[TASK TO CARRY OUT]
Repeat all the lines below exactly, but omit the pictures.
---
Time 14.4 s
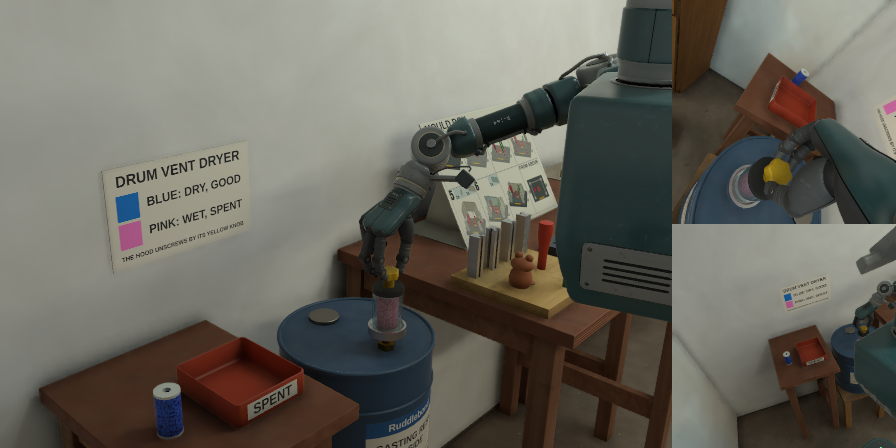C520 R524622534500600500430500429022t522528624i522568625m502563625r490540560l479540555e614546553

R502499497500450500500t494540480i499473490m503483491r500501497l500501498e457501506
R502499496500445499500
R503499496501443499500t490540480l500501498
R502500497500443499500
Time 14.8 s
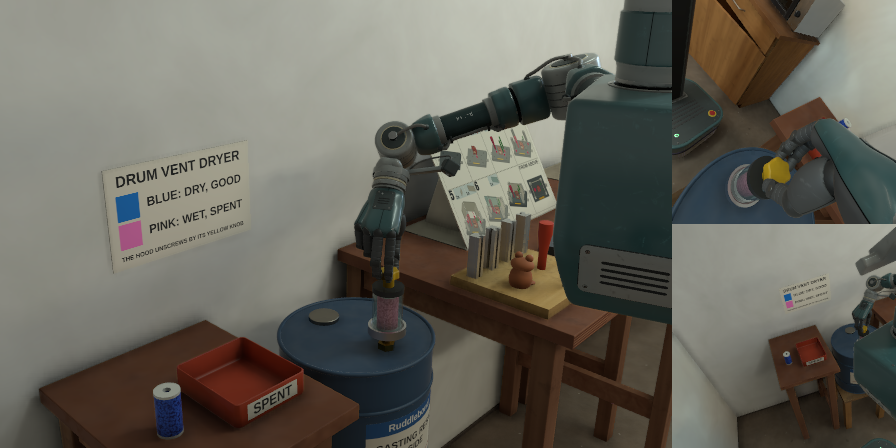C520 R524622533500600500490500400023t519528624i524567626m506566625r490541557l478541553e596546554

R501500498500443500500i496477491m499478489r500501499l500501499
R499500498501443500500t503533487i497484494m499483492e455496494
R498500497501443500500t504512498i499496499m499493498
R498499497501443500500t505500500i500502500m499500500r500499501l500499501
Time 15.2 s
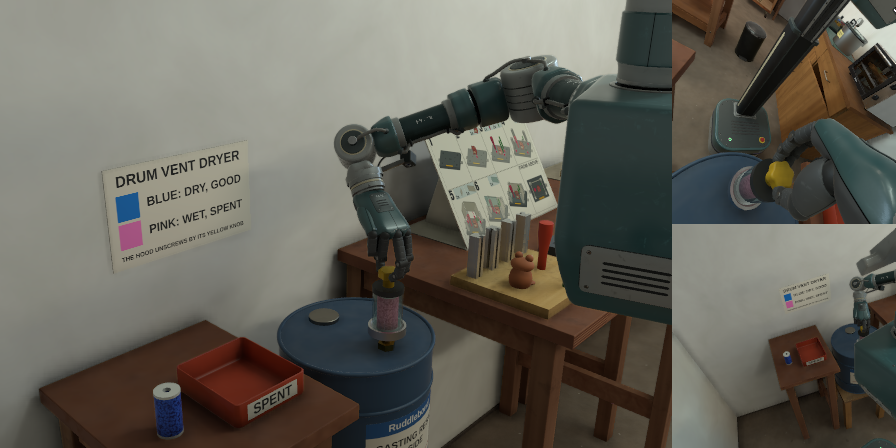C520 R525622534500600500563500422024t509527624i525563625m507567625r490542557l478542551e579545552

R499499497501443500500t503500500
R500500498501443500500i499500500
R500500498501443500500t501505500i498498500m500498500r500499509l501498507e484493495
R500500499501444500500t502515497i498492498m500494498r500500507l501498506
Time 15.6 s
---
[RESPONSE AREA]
Time 14.4 s
C520 R524622534500600500430500429022t522528624i522568625m502563625r490540560l479540555e614546553

R502499497500450500500t494540480i499473490m503483491r500501497l500501498e457501506
R502499496500445499500
R503499496501443499500t490540480l500501498
R502500497500443499500
Time 14.8 s
C520 R524622533500600500490500400023t519528624i524567626m506566625r490541557l478541553e596546554

R501500498500443500500i496477491m499478489r500501499l500501499
R499500498501443500500t503533487i497484494m499483492e455496494
R498500497501443500500t504512498i499496499m499493498
R498499497501443500500t505500500i500502500m499500500r500499501l500499501
Time 15.2 s
C520 R525622534500600500563500422024t509527624i525563625m507567625r490542557l478542551e579545552

R499499497501443500500t503500500
R500500498501443500500i499500500
R500500498501443500500t501505500i498498500m500498500r500499509l501498507e484493495
R500500499501444500500t502515497i498492498m500494498r500500507l501498506
Time 15.6 s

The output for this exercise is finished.